Постоялый двор был хорош — считался самым богатым в здешней округе. Для лошадей здесь были устроены длинные тесовые навесы на толстых столбах, и кормили их не только сеном, но и дорогого овса, по желанию хозяина, могли задать — всегда имелся в запасе. Для людей имелась просторная изба с лавками вдоль стен и русской печью, пышущей благодатным жаром. Здесь же стоял и обеденный стол — в хозяйстве имелась своя стряпуха. Из общего помещении несколько дверей вели в отдельные комнатки: одну занимал бобыль-хозяин, другие сдавались внаём проезжающим.
Надо сказать, хозяин этот был большой плут. Чуть не доезжая до его постоялого двора, размещалась почтовая станция, где он же числился смотрителем. Станция была захудалой. Конюшни при ней имелись неплохие, и почтовые лошади содержались добросовестно, (чтобы начальство не гневалось) но внутреннее помещение вечно пребывало в беспорядке. В чистой половине, той, что для отдыха господ, было вовсе даже не чисто, потому как годами не прекращался какой-то странный ремонт, и отчаянно воняло то олифой, то скипидаром. В чёрной половине, предназначенной для слуг, ямщиков и почтальонов, текла крыша и скрипел пол. Вдобавок, печка, призванная отапливать обе половины, отчего-то плохо грела, да в ветреную погоду ещё и выла страшным голосом — должно быть, печники подсадили в неё какую-то нежить. Неудивительно, что всяк, кто мог себе позволить потратить лишнюю копейку, предпочитал останавливаться для отдыха не на станции, а на дворе. Оно, конечно, вдвое дороже, зато и удобства куда как больше.

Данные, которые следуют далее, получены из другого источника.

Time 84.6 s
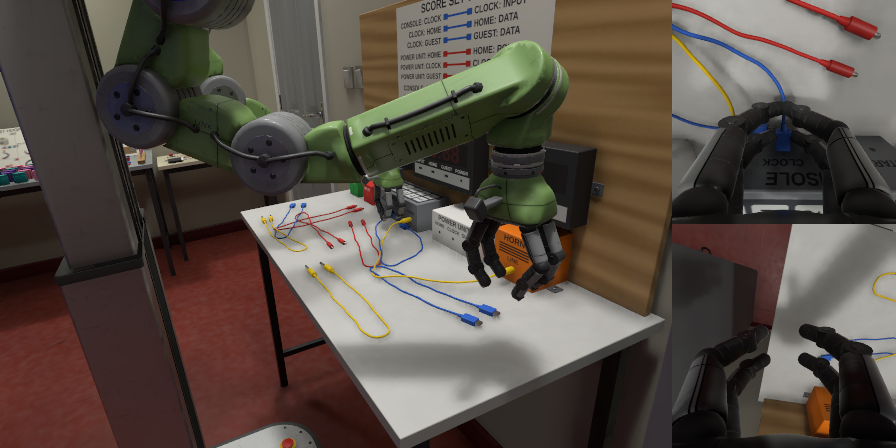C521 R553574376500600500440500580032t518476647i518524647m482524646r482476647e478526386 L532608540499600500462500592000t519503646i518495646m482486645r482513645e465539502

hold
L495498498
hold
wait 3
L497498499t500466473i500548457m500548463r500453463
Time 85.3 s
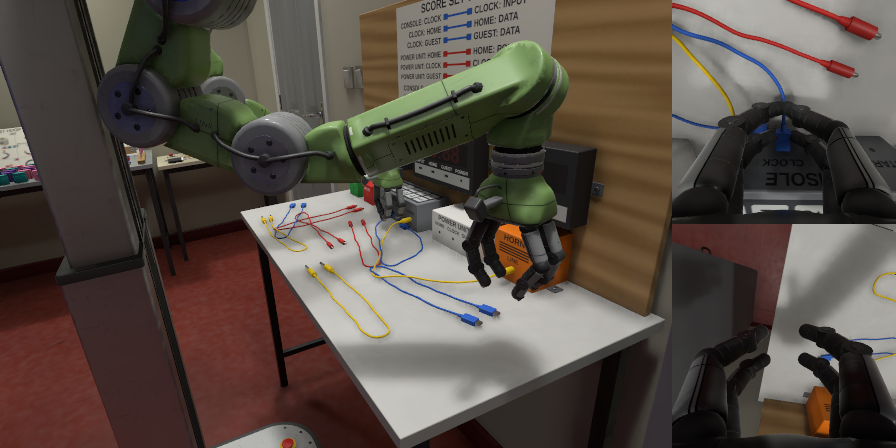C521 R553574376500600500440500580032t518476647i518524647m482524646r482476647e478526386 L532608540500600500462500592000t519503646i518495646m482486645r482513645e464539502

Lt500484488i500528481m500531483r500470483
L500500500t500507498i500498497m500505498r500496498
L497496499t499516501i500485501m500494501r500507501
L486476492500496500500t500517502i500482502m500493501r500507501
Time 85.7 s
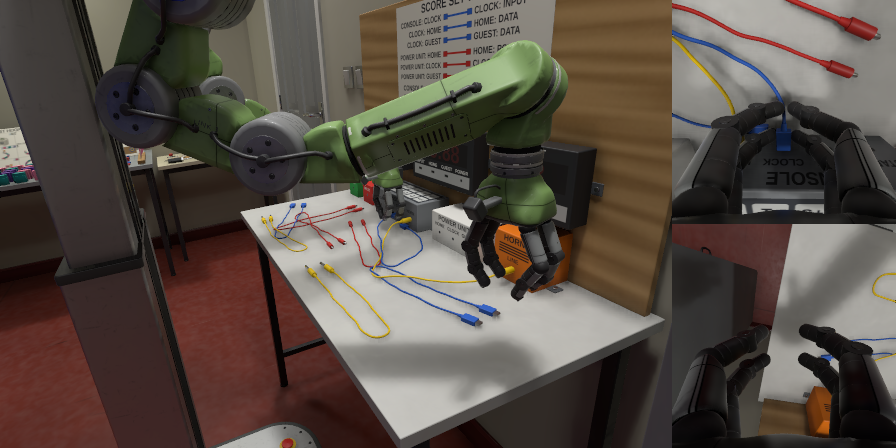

Вот почему бывалый муромский ямщик, минуя станцию, сразу повёз замерзающих господ на постоялый двор. И получил за свою заботу немыслимую награду — пятьдесят целковых! Это Роман Григорьевич, окончательно пробудившись, решил сумму округлить. Емельян Бабкин действительно был очень честным человеком. При виде этаких деньжищ он решил, что бедный барин ещё не в себе, и попытался вернуть ту часть, что представлялась ему излишком, то есть почти всё. Но Ивенский настоял: «Неужто ты считаешь, что наши жизни столько не стоят?» Мужичок от радости даже прослезился, проводил «благодетелей» в самую избу, потому как те что-то пошатывались, и принялся объясняться с хозяином, дескать, чудом не помёрзли господа, особо внимательного обслуживания требуют.
Хорошо, что он взял это на себя, потому что господам было не до разговоров. Оказавшись внутри, все трое, не сговариваясь, бросились к печи, будто она была им родная. Скинули шинели и пальто, стали вокруг, прижавшись спинами, не опасаясь испачкаться мелом. От одежды пошёл пар.